The current design includes what looks like examples of 1970s French furniture design but without the e’sprit nouveau or joie de vivre of any era – unless we see ours in a token individuality within a controlling order? I’m no particular fan of the 1970s. The world was far from perfect but there was still a feeling it could be a better place and that design could make a difference to our lives. In any case, we learned to be satisfed with less.

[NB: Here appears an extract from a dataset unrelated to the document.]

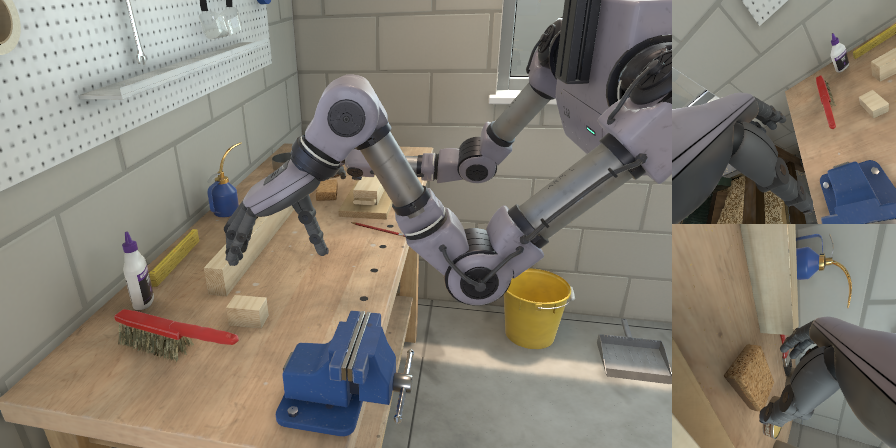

In the mid-1980s, after his success working for presidents Pompidou and Mitterand, Pierre Paulin released a range of furniture with the emphasis on “craftsmanship”. This is not to say his earlier furniture wasn’t well crafted. It’s just that this new craftsmanship was very much the old craftsmanship displayed by polished wood, joinery and upholstery. [see more pics here] Paulin’s family-run legacy website claims these limited edition pieces foresaw the era of furniture as collectible. This was in tune with 1980s drive to commodify everything, and design detaching itself from the popular market and its needs. The Bauhaus has a dubious legacy. It did separate the process of design from the process of manufacture to make design the main value-adding component and throwing craftspersons under the bus at the same time. What Paulin did was reverse Bauhaus in that he re-linked design and craftsmanship, but Bauhaus 2.0 in that the designers and the craftspersons were still different people. The ostensible aim of Bauhaus 1.0 was to make good design more accessible even if the masses weren’t exactly clamoring for designer tea services factory made from metal. Paulin may not have invented the idea of furniture as collectible art, but he saw the writing on the wall.